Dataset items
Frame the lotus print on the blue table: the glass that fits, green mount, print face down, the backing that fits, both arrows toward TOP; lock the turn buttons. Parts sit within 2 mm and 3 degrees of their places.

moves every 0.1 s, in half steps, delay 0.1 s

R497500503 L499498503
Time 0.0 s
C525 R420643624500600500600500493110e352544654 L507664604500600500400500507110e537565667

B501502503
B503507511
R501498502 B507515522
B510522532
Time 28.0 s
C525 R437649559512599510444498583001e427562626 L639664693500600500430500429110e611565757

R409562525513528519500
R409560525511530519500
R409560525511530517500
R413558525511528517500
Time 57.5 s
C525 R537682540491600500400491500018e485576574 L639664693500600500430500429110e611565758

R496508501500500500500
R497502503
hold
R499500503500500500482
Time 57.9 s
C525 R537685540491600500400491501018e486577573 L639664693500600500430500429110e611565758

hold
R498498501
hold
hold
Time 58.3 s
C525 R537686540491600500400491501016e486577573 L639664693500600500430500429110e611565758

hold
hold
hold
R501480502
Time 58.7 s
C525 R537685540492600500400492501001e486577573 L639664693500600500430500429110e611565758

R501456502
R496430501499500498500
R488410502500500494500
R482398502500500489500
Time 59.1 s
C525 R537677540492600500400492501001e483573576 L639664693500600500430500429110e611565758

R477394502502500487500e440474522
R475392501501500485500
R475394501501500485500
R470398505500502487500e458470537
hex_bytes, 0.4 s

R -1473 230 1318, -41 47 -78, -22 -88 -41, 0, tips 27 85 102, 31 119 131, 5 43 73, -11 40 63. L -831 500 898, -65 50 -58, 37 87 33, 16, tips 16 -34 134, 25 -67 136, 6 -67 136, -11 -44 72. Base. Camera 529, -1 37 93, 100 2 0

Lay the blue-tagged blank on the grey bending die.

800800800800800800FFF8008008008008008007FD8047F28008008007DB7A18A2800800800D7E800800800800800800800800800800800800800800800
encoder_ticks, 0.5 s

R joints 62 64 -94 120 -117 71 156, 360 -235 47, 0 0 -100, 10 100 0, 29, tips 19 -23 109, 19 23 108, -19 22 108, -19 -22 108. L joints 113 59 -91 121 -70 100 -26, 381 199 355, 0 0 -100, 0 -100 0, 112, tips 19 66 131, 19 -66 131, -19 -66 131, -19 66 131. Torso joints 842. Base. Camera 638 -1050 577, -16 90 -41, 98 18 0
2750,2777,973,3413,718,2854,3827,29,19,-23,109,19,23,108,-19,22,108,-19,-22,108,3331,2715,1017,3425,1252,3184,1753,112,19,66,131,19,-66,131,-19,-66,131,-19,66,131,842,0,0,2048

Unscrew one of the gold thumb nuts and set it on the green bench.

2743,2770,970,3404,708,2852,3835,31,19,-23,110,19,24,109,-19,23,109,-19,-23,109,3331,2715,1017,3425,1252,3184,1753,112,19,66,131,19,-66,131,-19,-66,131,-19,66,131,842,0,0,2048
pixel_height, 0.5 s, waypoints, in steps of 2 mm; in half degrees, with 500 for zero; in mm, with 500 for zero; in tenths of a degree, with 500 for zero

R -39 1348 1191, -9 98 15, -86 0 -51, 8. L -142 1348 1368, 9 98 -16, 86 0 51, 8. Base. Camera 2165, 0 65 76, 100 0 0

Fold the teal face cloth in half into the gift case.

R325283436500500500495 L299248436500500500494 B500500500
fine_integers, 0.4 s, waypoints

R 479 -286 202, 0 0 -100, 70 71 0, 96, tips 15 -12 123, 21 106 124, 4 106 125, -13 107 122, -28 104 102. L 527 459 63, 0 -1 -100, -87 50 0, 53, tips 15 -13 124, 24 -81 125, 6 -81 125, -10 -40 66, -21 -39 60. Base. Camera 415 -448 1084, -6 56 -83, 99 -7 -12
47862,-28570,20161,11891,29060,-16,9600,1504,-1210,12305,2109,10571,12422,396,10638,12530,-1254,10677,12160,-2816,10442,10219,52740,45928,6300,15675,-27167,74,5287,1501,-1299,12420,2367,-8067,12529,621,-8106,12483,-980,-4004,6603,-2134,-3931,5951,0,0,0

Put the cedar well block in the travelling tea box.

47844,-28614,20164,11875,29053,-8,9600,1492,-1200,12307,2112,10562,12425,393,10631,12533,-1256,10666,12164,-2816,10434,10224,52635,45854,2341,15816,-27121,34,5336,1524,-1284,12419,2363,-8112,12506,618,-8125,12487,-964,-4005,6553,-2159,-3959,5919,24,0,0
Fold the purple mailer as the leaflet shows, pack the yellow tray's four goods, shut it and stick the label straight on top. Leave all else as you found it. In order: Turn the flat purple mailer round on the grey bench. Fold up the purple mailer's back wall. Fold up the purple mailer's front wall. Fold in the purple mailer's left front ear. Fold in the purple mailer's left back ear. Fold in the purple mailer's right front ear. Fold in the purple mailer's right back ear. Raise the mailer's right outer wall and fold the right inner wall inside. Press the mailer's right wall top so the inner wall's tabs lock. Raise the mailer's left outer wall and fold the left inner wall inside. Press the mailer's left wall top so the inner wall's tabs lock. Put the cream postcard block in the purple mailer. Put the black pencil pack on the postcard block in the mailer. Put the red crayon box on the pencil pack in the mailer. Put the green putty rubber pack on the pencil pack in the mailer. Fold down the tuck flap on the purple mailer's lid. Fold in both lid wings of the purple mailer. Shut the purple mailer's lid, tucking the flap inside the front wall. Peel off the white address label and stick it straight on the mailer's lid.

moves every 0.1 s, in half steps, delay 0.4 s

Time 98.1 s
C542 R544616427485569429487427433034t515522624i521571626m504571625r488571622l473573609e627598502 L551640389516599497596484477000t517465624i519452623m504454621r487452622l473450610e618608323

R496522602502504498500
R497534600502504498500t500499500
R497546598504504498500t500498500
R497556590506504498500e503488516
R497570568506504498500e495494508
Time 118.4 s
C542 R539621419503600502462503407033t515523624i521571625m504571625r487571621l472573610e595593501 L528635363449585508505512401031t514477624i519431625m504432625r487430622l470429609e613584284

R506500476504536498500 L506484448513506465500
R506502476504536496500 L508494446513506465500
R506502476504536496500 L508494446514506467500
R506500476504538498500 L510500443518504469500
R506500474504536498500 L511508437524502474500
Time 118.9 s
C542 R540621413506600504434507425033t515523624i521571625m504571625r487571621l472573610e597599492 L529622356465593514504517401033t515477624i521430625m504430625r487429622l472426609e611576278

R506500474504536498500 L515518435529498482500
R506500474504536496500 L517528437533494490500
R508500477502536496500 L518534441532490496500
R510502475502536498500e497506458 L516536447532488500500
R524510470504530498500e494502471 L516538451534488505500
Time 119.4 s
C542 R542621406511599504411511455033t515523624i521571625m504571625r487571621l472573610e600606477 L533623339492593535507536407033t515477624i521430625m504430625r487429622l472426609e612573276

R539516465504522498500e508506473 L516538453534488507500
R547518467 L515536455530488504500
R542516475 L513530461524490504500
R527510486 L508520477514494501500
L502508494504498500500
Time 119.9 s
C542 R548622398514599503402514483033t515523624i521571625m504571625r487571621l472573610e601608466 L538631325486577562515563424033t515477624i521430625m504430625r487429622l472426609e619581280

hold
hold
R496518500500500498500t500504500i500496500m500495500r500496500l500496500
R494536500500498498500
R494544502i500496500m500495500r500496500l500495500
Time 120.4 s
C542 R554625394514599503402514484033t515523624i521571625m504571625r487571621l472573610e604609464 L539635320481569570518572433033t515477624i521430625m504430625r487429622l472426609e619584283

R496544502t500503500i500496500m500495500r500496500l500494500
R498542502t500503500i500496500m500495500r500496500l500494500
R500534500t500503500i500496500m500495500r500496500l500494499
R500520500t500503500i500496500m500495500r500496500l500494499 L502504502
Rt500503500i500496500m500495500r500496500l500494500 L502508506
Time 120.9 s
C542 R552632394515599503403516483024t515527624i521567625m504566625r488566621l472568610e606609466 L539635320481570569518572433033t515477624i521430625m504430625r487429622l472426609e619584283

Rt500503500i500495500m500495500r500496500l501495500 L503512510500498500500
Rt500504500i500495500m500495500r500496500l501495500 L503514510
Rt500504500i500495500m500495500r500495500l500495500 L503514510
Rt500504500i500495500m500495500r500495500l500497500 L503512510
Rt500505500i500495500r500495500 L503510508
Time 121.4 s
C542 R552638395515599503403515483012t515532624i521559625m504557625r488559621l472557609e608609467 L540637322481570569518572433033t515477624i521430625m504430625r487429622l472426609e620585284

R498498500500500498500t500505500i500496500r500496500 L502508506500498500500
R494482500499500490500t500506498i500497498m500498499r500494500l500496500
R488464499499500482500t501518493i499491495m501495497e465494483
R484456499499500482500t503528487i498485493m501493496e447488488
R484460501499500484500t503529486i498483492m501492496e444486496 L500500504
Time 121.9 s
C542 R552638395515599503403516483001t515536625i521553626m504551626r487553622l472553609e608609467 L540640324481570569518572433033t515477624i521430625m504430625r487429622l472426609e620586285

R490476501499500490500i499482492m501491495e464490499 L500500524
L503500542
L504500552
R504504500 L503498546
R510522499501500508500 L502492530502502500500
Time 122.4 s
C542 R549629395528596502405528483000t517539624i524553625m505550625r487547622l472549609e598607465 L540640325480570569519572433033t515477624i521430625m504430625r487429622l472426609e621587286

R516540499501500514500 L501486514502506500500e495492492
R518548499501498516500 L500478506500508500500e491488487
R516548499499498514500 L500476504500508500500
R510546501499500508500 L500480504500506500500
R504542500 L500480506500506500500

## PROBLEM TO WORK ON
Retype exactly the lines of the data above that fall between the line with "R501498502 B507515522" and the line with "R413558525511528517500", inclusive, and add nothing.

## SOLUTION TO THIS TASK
R501498502 B507515522
B510522532
Time 28.0 s
C525 R437649559512599510444498583001e427562626 L639664693500600500430500429110e611565757

R409562525513528519500
R409560525511530519500
R409560525511530517500
R413558525511528517500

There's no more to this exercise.